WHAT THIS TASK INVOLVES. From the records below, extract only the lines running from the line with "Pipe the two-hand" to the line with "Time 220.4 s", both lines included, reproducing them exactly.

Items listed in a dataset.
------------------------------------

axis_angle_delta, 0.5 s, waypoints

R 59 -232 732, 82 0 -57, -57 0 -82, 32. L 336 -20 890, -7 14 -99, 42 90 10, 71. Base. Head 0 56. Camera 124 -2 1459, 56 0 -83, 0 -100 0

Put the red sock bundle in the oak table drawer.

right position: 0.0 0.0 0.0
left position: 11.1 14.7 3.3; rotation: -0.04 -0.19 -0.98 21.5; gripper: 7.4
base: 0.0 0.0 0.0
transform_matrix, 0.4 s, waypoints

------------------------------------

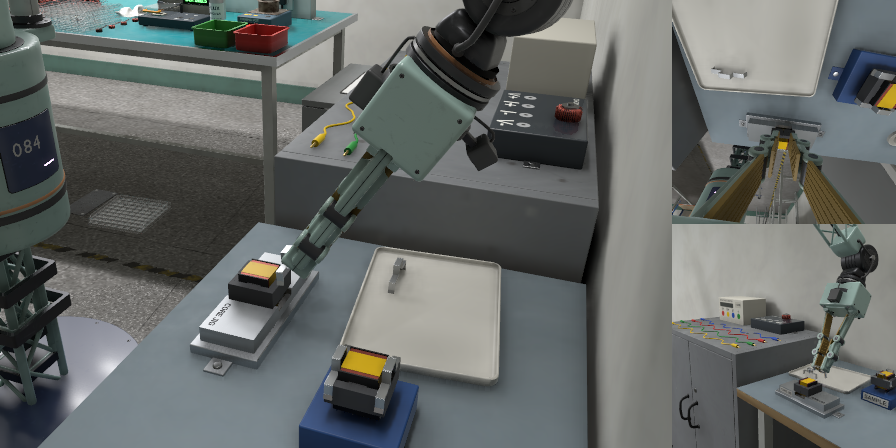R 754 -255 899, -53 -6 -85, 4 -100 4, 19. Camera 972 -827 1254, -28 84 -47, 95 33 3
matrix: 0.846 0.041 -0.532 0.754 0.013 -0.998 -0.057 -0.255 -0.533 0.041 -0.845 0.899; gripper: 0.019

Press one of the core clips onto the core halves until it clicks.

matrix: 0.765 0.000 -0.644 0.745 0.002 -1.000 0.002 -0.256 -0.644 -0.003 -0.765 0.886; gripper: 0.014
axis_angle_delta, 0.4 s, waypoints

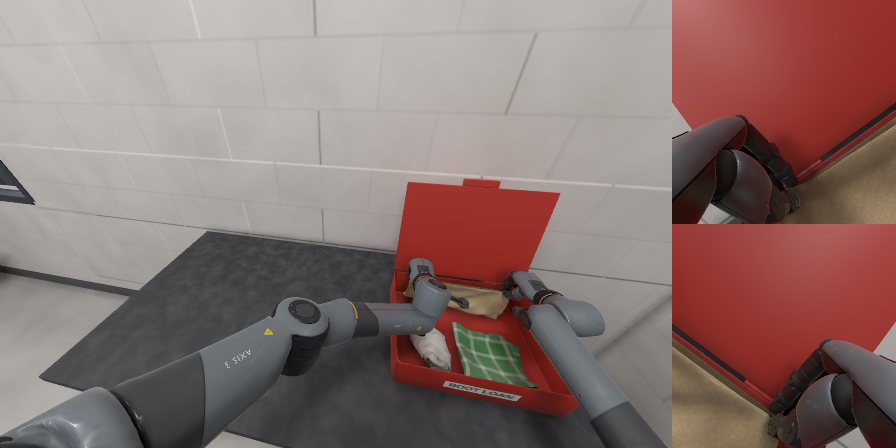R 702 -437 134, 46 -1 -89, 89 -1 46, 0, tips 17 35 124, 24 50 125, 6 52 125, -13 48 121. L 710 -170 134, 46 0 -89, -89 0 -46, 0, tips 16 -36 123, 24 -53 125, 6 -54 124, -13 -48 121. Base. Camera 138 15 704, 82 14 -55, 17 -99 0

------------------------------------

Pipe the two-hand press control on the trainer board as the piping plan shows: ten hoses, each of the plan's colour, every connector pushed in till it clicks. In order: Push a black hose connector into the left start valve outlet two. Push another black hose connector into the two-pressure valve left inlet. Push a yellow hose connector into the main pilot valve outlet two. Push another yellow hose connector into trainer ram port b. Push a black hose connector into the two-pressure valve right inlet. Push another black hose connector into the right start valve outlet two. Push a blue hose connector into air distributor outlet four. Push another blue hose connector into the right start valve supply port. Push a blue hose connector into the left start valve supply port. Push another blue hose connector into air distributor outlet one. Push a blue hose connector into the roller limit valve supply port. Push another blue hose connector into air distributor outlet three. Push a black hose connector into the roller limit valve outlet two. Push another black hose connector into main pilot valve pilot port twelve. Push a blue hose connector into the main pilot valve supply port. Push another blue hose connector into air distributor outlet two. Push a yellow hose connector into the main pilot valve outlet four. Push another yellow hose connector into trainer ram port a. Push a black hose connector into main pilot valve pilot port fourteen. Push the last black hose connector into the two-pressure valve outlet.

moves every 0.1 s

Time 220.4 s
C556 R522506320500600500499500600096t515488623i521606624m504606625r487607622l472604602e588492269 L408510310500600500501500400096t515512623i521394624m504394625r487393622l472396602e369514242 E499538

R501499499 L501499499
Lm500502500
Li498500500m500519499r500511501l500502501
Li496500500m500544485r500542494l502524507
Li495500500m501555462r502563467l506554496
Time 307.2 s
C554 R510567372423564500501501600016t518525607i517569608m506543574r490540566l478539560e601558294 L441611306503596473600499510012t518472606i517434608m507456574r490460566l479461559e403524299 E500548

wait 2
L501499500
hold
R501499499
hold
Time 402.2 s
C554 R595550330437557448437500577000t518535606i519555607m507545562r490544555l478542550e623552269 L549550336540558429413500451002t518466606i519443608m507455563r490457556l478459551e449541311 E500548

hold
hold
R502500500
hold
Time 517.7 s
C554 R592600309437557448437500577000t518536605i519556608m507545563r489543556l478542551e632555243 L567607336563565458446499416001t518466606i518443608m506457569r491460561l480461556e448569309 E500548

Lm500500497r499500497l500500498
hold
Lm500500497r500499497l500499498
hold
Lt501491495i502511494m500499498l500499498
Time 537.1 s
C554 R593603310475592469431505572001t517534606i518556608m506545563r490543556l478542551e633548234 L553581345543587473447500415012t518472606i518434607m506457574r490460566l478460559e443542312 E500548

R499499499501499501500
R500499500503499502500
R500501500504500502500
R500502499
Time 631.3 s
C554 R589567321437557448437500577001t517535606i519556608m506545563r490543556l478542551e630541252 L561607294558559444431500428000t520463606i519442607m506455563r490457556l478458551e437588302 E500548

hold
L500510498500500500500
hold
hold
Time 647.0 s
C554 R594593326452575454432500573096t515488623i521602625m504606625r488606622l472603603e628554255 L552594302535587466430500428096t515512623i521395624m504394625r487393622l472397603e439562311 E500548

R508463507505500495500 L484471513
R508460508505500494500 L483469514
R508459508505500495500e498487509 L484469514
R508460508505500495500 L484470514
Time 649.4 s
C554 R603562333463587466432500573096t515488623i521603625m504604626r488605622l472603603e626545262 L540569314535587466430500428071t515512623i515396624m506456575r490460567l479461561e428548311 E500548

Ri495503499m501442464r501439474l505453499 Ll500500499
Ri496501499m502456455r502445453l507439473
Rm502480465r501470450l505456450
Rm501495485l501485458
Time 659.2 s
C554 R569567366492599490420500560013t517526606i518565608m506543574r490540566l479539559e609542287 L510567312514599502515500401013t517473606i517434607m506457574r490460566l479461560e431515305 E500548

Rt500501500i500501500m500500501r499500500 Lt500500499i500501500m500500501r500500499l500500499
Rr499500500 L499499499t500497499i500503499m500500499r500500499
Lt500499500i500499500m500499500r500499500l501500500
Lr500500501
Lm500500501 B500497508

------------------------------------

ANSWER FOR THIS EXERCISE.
Pipe the two-hand press control on the trainer board as the piping plan shows: ten hoses, each of the plan's colour, every connector pushed in till it clicks. In order: Push a black hose connector into the left start valve outlet two. Push another black hose connector into the two-pressure valve left inlet. Push a yellow hose connector into the main pilot valve outlet two. Push another yellow hose connector into trainer ram port b. Push a black hose connector into the two-pressure valve right inlet. Push another black hose connector into the right start valve outlet two. Push a blue hose connector into air distributor outlet four. Push another blue hose connector into the right start valve supply port. Push a blue hose connector into the left start valve supply port. Push another blue hose connector into air distributor outlet one. Push a blue hose connector into the roller limit valve supply port. Push another blue hose connector into air distributor outlet three. Push a black hose connector into the roller limit valve outlet two. Push another black hose connector into main pilot valve pilot port twelve. Push a blue hose connector into the main pilot valve supply port. Push another blue hose connector into air distributor outlet two. Push a yellow hose connector into the main pilot valve outlet four. Push another yellow hose connector into trainer ram port a. Push a black hose connector into main pilot valve pilot port fourteen. Push the last black hose connector into the two-pressure valve outlet.

moves every 0.1 s

Time 220.4 s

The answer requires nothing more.